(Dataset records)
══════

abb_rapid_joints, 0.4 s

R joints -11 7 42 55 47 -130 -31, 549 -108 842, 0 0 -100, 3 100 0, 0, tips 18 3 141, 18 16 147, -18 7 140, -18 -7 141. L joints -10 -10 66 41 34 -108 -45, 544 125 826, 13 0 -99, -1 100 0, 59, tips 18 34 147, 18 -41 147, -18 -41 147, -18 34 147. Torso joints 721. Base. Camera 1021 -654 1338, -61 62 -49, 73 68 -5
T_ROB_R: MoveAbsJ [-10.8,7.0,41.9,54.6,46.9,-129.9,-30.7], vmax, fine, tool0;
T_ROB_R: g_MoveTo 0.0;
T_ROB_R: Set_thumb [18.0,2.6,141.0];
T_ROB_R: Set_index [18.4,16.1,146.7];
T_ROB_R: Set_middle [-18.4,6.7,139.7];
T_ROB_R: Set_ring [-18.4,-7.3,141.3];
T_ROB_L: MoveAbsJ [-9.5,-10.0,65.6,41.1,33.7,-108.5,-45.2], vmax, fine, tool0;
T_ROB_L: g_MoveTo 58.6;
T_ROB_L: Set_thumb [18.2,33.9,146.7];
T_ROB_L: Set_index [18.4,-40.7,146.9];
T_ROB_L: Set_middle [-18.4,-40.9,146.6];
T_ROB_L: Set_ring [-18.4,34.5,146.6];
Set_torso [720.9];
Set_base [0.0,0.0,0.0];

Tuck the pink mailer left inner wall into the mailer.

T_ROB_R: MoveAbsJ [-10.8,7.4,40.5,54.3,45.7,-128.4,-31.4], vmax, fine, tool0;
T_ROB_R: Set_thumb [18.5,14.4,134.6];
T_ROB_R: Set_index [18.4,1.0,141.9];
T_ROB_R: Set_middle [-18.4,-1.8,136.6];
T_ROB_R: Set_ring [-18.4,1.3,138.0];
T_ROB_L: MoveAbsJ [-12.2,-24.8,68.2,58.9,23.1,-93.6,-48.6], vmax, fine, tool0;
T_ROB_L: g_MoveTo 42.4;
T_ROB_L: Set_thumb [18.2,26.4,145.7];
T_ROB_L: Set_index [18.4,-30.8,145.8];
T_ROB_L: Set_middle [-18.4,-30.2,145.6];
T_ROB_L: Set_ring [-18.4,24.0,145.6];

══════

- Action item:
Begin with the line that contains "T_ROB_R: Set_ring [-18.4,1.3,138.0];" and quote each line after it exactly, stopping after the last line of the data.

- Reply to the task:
T_ROB_R: Set_ring [-18.4,1.3,138.0];
T_ROB_L: MoveAbsJ [-12.2,-24.8,68.2,58.9,23.1,-93.6,-48.6], vmax, fine, tool0;
T_ROB_L: g_MoveTo 42.4;
T_ROB_L: Set_thumb [18.2,26.4,145.7];
T_ROB_L: Set_index [18.4,-30.8,145.8];
T_ROB_L: Set_middle [-18.4,-30.2,145.6];
T_ROB_L: Set_ring [-18.4,24.0,145.6];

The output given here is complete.